2002年6月28日

カナナスキスサミットについて(談話)

社会民主党
幹事長 福島瑞穂

  1. サミットの意義や役割が問い直される中、今回のサミットも、ロシアの正式加盟のみが唯一の成果という内容の乏しい結果となった。際立ったのは、景気の低迷によって世界経済の足を引っ張るわが国への厳しい視線と、ブッシュ大統領に擦り寄る小泉首相の姿である。

  2. ブッシュ大統領が、急遽持ち込んだ中東和平に関する新提案については、パレスチナ国家の樹立については評価したものの指導部の交代という無理難題については他の首脳は一様に冷ややかであり、合意に至るべくもなかった。しかし、小泉首相はこの問題についても、他の首脳に先駆けていち早く提案を「評価」し、米国追従に終始した。同時にこれは、わが国がこれまで中東和平実現のために努力してきた中立政策に反し、中東諸国との友好関係を損なうものといわなければならない。また、緊張関係を深める印パ紛争については議論に上ることもなく、サミットの限界を示すものとなった。
    結局、「テロ対策」について大きな成果はなく、一国超大国主義の立場をとる米国と他の国々との溝が埋まることはなかった。

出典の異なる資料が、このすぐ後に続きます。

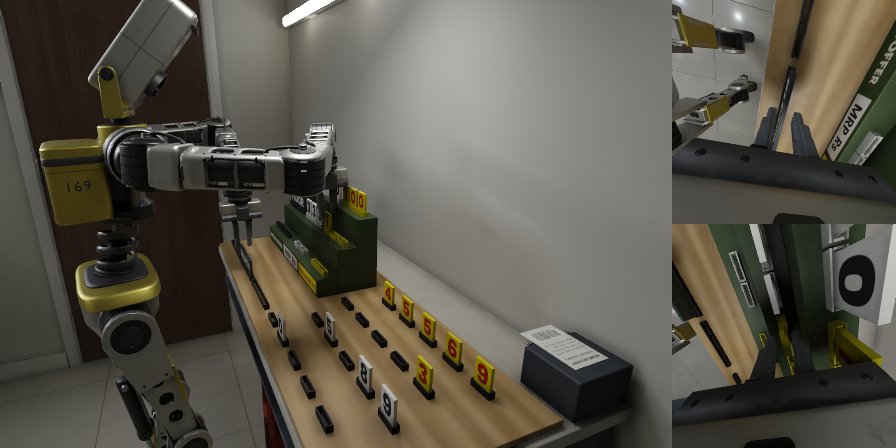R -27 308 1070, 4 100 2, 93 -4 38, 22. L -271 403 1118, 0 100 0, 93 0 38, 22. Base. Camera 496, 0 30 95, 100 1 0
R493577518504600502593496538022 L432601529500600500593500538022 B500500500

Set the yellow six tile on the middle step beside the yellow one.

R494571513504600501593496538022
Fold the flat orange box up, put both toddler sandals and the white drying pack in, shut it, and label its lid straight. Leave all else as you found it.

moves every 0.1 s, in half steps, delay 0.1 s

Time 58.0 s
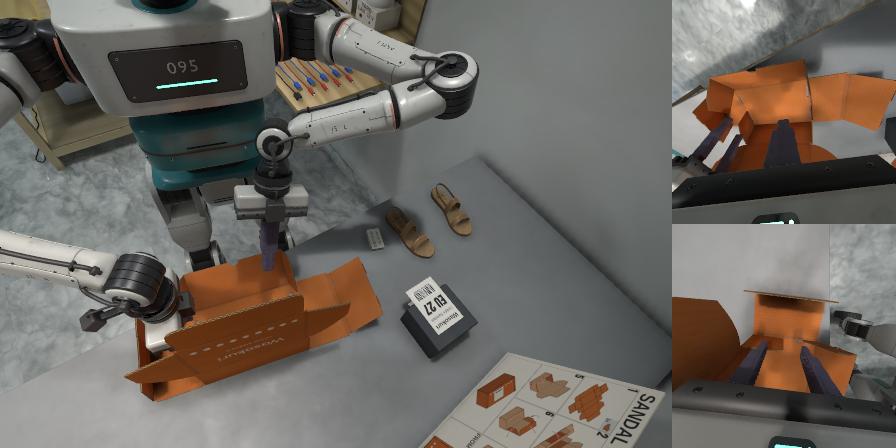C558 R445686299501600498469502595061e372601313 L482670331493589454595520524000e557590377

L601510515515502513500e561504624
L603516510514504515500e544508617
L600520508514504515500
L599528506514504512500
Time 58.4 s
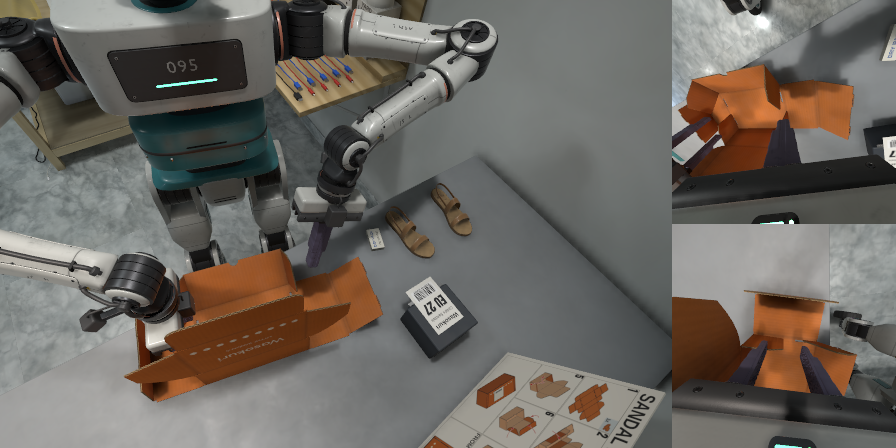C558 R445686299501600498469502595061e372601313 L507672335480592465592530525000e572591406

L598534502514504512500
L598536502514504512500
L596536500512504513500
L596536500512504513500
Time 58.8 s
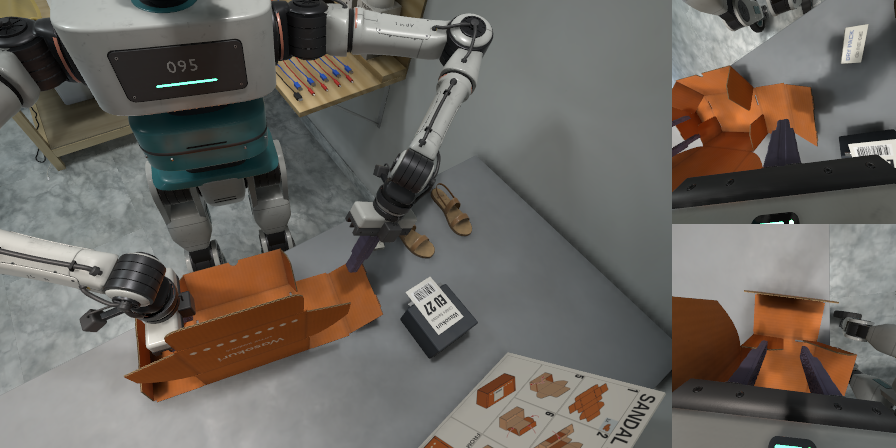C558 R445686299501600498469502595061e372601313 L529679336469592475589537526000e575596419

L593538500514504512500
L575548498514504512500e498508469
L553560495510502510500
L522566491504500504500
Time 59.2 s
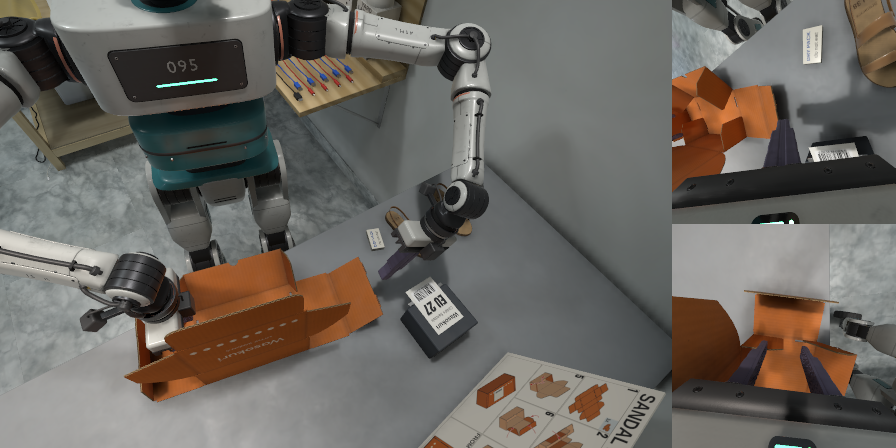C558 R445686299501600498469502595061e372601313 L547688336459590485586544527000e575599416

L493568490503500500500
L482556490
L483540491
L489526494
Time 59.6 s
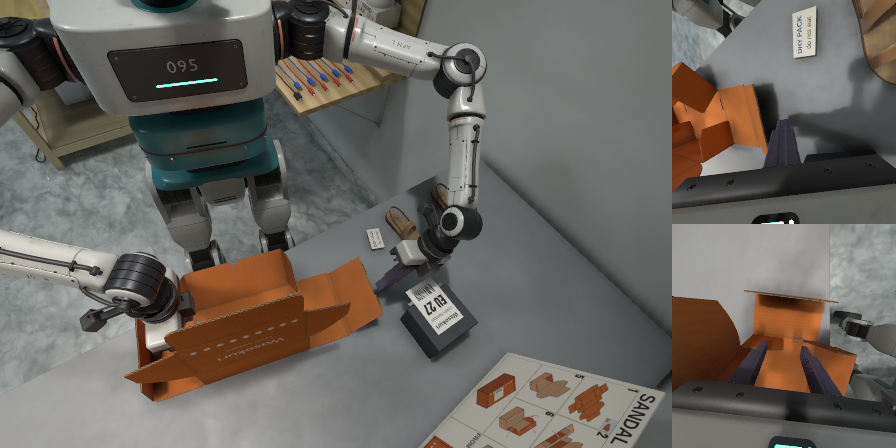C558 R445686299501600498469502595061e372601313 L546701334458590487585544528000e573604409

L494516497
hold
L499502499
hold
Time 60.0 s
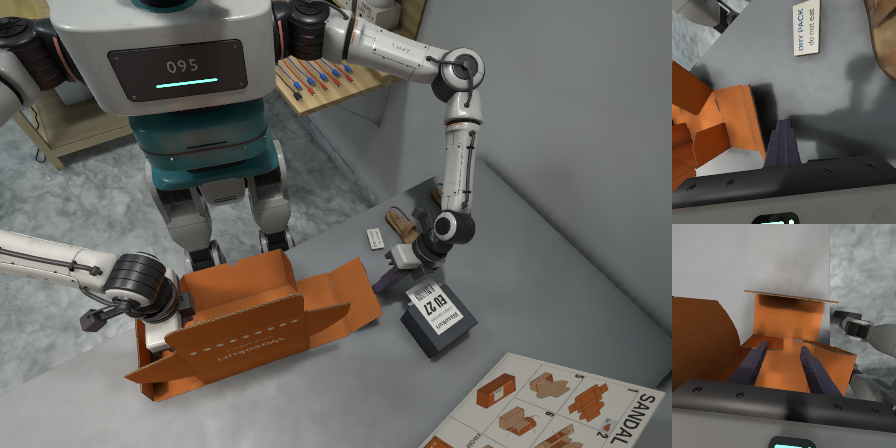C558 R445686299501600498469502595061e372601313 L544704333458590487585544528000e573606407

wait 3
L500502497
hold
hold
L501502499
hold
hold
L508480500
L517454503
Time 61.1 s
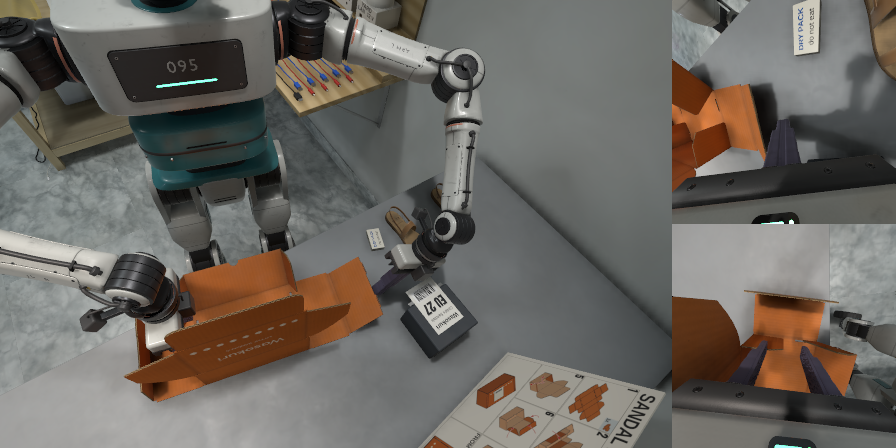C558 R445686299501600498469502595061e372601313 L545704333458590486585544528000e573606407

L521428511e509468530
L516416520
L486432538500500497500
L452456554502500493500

  3. 「世界経済」という議題を掲げながら、サミットと同時に起こった急激な株安、ドル安に対して何ら有効な手立てを講ずることなく、逆に「世界経済は回復基調」と現状とかけ離れた認識を示し、世界と市場の失望を買うこととなった。小泉首相は、色あせた「構造改革」のスローガンを繰り返すばかりで、新味と内容に乏しく、かえって景気回復への無策振りを露呈することとなった。

  4. 今回のサミットは、グローバル化がもたらす矛盾や、続発する地域紛争に対して、大国と言われる国々が一致して取り組むことの困難さを改めて浮き彫りにした。同時に、独自の外交姿勢を示すことなく、米国追随に終始した小泉首相の対応は、我が国の国益を損なうものとして、厳しく批判されなければならない。また、事前に各党の意見を聞くこともなく出かけた小泉首相の政治センスを疑わざるを得ない。